Triglycerides: No statistically significant between group differences were found at follow-up for mean percentage change in triglyceride levels (weighted mean difference -2.99, 95% CI: -17.64 to 11.65), based on three RCTs. There was no evidence of significant statistical heterogeneity.

Apolipoproteins: An absolute reduction (0.62 g/L, 95% CI: 0.52 to 0.72) and relative reduction (27.7%, 95% CI: 20.6 to 34.8) were found in apolipoprotein B with statin use compared with placebo. Evidence of significant statistical heterogeneity was found. Too few trials reported apolipoprotein II and lipoprotein(a) to enable results to be pooled.

Adverse events: One RCT found that statin therapy significantly attenuated the progression of carotid medial thickness (p=0.02) and another RCT found that statin therapy improved endothelial function (p=0.05). No statistically significant differences between intervention and placebo were found for clinical or laboratory adverse reactions.

In the short-term, statin mono-therapy in children and adolescents was efficacious and well tolerated for the treatment of hypercholesterolaemia, but safety in longer-term use remained unclear. Current evidence supported use for children at highest cardiovascular risk.

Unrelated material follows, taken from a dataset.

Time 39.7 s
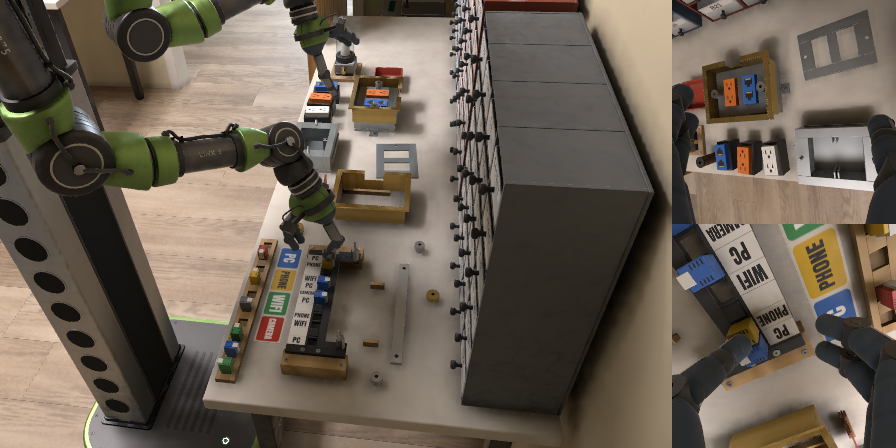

The review was supported by clear inclusion criteria and several databases were searched for relevant studies. The search was not restricted by language, although the authors do not appear to have assessed the possibility of publication bias. Methods used to select studies and extract data were mostly likely to minimise reviewer error and bias. It is unclear whether similar methods were used to assess study quality. Only the quality of the RCTs were assessed (total scores were reported). Further details regarding the included participants might have been useful in order to better assess generalisability. Only RCTs were included in the main analysis, and the authors appeared to base their conclusion on these results. Standard meta-analytic methods were used to combine studies, but, although the authors stated that a fixed-effect model was used, forest plot presentations indicate that a random-effects model was used. Statistical heterogeneity was found for a number of models and the authors did not attempt to assess possible reasons for this heterogeneity. Overall, despite some limitations in the review, the authors' conclusions seem to follow from the results presented.

Practice: Current evidence supports short-term statin therapy for children at highest cardiovascular risk. Results from longer-term on-going trials may extend these indications.

Research: The authors did not state any implications for research.

Post-graduate Institute of Medicine grant, University of Colombo, Sri Lanka.

This is a critical abstract of a systematic review that meets the criteria for inclusion on DARE. Each critical abstract contains a brief summary of the review methods, results and conclusions followed by a detailed critical assessment on the reliability of the review and the conclusions drawn.